Good data cuts through the chaos in Haiti

How aggregated data sources and deep analysis are helping Haiti relief efforts

Palantir screenshot showing SMS activity in HaitiAs computer scientists and technologists, we’re used to dealing with large numbers in the abstract. But expressed in human terms, the mind-boggling numbers of the Haiti earthquake — 250,000 dead, 300,000 injured and more than 1 million people left homeless — are hard to comprehend.

The recovery from a disaster of this magnitude presents some important tasks for information technology: coordination of effort, triaging those most in need, and getting good data into the hands of decision makers and aid workers.

Here’s a partial list of aid, relief, and rescue organizations currently in Haiti, gleaned from Wikipedia:

  • An Argentine military field hospital.
  • The Red Cross/Crescent, in various forms.
  • The U.S. military.
  • Multiple U.N. agencies.
  • Remnants of the Haitian government.
  • The French navy.
  • Sri Lankan relief workers.
  • At least 2,000 rescuers from 43 different groups (along with 161 search dogs).

A wealth of collaborators like this presents unique challenges around information fusion. Unlike business competitors or opposing sides of a war, the different groups want to share as much information as possible to achieve their common goal.

Each organization has a produced a fairly detailed picture of the parts of Haiti they are interacting with. Each organization also wants to consume every other organization’s detailed knowledge of the situation. To act effectively, they need to integrate that knowledge into a common operating picture that accurately models the situation on the ground yesterday, today, and tomorrow.

Better coordination through data

Our reaction to the earthquake was to try to help in the best way we knew how. We set up a publicly available instance of our Palantir Government product, already loaded with relevant data, for use by aid workers and organizations working in Haiti. Using relevant, open-source data, we started modeling a picture of what’s going in Haiti.

Our first cut was to include the locations and names of collapsed buildings, internally displaced people (IDP) camps, and Misson 4636 SMS messages, among others. We also added in map layers that let us see what administrative zone any point on the map was located in.

Having mapped the data into this model, users have access to it through a suite of visualization, analysis, querying, and collaboration tools that allow them to get useful answers to practical questions. Here are some examples:

  • Which administrative sectors have had the most SMS requests for food in the past 24 hours?
  • What collapsed buildings are suspected to contain hazardous materials?
  • Are any IDP camps close enough to hazmat sites to warrant special precautions? Should residents be moved?

Next: Stay ahead of Haiti’s rainy season

With the infrastructure of the country destroyed, Haiti’s rain and hurricane season will be more dangerous than usual. Not only are the normal structures that protect citizens from the waters gone, but people have moved out of the ruins of Port-au-Prince to hastily constructed IDP camps, some of which are sitting in the flood plains of Haiti’s waterways.

The essential question facing relief workers is: Which of the approximately 2,500 IDP camps are most at risk from flooding?

In a place like the United States, an earthquake response and recovery team could engage the services and expertise of the U.S. Geological Survey (USGS), which maintains the National Water Information System. No such luck in Haiti, where the closest thing to the USGS is the Centre National de l’Information Géo-Spatiale. A quick look at the organization’s website shows it didn’t really make it through the earthquake.

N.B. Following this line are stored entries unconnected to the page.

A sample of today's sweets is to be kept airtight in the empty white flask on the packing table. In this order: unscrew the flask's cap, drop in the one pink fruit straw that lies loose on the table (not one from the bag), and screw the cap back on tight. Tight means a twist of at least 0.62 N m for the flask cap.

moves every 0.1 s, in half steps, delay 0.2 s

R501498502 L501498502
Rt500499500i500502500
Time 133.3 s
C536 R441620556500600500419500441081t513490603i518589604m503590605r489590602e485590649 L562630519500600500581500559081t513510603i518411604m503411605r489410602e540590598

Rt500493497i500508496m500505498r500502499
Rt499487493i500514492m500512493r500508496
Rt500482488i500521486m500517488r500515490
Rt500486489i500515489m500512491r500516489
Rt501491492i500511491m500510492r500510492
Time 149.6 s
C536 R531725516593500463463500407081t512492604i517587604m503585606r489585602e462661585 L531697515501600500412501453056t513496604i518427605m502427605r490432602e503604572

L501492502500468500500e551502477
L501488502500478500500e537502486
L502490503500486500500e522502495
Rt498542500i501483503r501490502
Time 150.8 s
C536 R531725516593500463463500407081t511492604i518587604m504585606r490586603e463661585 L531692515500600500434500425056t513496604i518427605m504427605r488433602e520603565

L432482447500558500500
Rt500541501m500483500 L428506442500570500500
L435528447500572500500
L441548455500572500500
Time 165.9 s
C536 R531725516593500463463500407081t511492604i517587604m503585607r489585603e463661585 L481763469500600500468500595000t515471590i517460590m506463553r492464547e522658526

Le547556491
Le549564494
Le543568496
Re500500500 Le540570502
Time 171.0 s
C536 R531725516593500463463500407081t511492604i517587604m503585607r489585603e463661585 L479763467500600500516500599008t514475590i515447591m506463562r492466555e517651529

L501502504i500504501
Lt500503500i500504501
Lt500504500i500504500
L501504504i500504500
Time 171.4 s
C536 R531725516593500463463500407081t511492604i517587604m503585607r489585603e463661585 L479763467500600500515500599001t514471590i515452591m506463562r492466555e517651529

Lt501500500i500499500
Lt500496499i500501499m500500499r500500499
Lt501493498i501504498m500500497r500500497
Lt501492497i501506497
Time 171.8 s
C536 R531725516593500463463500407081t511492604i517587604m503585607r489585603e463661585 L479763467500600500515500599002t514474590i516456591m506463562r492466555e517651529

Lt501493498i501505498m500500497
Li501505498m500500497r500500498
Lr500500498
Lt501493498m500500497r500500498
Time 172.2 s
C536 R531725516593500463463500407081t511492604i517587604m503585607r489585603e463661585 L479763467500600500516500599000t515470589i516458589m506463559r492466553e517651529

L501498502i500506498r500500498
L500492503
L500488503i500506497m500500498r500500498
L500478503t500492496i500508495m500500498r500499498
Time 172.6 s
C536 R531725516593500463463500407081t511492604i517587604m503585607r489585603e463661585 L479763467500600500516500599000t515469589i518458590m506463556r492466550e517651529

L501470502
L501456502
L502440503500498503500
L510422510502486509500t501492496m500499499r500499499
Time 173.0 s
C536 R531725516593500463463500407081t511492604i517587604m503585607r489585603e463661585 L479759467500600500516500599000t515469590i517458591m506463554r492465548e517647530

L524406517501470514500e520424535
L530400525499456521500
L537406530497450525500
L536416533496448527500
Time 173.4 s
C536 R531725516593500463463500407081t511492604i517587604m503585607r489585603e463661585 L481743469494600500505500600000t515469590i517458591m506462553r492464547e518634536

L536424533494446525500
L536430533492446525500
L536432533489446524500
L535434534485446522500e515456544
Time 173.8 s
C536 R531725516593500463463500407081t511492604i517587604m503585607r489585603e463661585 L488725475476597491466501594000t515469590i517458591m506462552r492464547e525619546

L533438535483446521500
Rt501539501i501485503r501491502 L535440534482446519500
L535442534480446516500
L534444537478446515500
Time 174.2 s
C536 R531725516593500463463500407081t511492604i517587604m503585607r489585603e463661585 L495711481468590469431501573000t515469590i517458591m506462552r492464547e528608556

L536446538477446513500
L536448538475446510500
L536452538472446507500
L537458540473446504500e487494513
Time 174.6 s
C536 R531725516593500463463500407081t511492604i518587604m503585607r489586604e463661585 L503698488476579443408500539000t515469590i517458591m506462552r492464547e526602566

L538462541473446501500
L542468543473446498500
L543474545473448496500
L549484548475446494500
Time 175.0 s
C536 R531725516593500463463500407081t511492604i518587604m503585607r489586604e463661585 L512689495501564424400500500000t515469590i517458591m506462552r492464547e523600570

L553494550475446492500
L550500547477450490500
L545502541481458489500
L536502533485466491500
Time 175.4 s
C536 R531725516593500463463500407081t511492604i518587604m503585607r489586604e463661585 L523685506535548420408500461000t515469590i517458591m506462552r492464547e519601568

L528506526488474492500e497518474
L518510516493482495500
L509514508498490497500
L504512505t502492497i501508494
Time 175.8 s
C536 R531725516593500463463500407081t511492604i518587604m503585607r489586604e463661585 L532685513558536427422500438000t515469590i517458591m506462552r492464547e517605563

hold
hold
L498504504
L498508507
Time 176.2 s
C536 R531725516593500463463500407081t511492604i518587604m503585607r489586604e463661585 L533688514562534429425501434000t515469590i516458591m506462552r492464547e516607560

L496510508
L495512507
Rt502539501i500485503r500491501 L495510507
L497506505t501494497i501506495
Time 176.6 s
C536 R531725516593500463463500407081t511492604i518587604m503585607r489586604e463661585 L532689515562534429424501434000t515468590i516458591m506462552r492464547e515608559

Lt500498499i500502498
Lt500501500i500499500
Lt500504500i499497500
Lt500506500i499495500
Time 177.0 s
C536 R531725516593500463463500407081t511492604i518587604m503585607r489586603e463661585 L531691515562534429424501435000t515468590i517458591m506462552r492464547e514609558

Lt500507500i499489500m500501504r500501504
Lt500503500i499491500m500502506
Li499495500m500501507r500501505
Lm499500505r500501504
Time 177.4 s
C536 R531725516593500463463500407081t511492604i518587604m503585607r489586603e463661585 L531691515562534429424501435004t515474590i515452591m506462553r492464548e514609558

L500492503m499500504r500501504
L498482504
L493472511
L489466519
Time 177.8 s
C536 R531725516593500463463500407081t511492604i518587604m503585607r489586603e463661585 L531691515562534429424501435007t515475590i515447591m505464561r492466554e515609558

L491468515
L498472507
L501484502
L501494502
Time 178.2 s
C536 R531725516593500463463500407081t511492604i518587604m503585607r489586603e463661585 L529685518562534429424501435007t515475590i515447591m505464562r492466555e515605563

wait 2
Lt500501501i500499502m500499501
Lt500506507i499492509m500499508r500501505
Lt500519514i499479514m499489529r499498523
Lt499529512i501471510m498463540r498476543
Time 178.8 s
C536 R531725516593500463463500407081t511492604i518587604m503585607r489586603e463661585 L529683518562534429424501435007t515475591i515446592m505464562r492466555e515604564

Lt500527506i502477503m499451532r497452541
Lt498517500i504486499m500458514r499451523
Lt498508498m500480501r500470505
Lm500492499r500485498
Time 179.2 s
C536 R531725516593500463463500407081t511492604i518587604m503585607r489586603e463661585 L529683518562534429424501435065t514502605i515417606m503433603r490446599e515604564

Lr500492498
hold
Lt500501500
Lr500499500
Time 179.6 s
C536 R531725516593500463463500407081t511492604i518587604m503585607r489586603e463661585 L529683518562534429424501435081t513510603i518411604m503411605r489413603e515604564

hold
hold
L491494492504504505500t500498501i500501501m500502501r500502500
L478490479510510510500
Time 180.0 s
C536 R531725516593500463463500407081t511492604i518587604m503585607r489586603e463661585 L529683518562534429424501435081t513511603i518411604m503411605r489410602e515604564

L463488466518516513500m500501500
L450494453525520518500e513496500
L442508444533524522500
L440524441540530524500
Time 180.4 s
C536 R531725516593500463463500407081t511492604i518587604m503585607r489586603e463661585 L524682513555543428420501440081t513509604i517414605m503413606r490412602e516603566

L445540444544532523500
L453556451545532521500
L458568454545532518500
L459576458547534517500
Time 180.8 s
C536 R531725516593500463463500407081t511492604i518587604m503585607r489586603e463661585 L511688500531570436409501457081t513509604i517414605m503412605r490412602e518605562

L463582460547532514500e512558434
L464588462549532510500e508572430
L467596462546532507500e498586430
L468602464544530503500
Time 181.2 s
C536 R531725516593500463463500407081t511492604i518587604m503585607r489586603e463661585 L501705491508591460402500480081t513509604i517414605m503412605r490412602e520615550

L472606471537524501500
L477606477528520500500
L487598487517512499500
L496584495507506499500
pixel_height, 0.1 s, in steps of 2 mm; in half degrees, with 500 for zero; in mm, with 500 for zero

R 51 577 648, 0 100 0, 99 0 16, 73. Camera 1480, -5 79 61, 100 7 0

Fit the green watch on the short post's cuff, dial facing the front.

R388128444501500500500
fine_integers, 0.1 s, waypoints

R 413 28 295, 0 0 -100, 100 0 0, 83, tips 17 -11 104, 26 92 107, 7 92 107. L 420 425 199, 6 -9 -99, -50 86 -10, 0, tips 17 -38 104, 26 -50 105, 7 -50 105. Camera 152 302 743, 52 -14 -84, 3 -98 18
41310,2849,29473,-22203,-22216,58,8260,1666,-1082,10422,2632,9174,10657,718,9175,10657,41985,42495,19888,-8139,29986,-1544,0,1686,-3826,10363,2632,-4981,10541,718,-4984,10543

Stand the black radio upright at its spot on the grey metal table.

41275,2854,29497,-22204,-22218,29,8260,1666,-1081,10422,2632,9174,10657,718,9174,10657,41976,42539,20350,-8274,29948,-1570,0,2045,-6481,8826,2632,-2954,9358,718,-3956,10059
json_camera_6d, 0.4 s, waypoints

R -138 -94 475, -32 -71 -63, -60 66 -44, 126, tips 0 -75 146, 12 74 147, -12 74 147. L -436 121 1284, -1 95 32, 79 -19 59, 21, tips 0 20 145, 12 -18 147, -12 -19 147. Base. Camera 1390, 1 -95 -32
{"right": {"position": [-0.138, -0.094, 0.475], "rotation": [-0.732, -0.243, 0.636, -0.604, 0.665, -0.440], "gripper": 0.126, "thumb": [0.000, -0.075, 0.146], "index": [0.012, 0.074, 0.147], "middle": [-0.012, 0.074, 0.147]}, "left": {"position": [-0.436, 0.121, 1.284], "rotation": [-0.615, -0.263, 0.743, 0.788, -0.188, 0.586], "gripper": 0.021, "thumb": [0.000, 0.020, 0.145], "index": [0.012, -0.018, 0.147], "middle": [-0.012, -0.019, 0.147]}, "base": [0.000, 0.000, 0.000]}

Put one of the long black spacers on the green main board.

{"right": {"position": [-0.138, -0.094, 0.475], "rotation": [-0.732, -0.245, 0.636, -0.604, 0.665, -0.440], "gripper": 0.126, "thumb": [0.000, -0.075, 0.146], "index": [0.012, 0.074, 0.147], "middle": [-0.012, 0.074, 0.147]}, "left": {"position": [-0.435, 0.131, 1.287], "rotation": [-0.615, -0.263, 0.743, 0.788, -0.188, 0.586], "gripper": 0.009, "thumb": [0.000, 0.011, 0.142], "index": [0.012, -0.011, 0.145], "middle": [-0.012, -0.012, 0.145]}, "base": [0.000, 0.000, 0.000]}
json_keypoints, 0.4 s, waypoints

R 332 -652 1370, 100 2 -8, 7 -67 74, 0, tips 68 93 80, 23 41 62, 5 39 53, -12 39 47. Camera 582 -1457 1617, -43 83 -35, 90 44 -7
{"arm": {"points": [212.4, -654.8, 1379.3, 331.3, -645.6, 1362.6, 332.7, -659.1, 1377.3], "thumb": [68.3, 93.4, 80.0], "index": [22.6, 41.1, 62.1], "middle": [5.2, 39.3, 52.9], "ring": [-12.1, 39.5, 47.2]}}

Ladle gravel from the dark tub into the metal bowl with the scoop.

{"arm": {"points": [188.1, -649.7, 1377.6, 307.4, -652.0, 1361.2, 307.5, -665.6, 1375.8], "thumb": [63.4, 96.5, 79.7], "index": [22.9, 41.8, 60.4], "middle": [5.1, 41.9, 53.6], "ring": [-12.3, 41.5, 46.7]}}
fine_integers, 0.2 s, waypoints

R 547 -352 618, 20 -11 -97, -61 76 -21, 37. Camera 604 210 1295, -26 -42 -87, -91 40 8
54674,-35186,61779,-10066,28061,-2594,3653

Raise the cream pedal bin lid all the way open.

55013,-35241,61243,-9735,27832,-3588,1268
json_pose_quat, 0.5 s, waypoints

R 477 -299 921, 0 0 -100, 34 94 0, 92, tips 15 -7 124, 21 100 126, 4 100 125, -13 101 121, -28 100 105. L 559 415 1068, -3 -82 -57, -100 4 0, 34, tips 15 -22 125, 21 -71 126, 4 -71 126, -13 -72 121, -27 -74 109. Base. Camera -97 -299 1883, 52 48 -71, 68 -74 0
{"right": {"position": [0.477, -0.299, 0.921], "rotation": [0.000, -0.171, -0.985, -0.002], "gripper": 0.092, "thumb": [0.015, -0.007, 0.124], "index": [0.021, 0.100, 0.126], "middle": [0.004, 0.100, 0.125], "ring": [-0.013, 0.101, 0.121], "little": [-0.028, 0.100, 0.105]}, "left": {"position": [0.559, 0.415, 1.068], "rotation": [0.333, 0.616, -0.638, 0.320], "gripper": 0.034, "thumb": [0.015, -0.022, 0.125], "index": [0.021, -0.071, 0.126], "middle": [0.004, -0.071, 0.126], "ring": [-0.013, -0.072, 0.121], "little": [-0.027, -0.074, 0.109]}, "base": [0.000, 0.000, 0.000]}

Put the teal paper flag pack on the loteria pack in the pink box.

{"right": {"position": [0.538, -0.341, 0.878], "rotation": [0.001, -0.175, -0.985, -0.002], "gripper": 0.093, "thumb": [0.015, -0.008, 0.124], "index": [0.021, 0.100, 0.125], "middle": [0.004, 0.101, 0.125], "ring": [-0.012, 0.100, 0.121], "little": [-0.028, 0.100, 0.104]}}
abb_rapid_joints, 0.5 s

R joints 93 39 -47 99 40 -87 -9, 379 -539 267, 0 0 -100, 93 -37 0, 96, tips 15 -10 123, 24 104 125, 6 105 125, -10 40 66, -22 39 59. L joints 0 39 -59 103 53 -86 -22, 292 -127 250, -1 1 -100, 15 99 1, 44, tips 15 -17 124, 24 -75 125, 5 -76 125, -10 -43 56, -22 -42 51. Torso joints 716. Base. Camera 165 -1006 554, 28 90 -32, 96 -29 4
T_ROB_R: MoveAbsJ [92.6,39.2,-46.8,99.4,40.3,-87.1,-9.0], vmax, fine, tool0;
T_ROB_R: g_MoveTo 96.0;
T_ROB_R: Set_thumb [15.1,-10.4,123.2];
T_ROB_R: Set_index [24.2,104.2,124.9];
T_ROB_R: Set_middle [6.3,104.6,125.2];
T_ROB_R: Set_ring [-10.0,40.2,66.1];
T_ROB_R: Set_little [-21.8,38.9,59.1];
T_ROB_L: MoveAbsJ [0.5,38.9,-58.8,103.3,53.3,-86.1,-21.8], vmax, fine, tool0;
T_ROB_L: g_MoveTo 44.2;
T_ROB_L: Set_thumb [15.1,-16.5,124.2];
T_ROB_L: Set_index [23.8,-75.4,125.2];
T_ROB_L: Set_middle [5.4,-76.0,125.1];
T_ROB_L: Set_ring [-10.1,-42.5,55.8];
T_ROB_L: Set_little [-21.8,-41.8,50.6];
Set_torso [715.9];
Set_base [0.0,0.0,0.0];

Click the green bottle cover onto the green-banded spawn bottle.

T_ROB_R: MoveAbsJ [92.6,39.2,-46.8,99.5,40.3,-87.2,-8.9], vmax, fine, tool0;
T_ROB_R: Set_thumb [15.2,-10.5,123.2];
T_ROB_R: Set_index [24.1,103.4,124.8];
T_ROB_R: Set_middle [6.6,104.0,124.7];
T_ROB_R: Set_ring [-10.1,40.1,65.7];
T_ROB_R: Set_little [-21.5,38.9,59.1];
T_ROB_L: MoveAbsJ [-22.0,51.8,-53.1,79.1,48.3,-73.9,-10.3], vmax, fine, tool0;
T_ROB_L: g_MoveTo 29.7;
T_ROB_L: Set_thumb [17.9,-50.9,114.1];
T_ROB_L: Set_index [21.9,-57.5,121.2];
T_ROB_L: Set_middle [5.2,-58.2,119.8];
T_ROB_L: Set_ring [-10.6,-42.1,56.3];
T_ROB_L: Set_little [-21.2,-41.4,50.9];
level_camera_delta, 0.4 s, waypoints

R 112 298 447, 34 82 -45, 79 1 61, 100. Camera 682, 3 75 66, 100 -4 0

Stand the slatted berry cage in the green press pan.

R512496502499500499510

We decided to help out. Since we’re starting from square one, we put together data from the Army Geospatial Center, the U.N., NOAA, Haiti-based NGOs, a number of academic papers, and even geo-tagged photos from Flickr. The time it took to integrate this data? About six hours. Time it took to do the analysis? About seven minutes. Amount of that work that is reusable? All of it.

The best way to improve this analysis is to add detailed information about flooding, gathered from the field. We’re looking to get new conduits of information into the Haiti instance as the rains really pick up.

If you’d like to help us, we’re accepting new data sources, analyses, and contact with
relief organizations.

Volunteers, supplies, and goodwill are only the raw ingredients to recovery. It’s the efficient and timely application of those resources to Haiti’s most pressing problems that will make recovery a reality.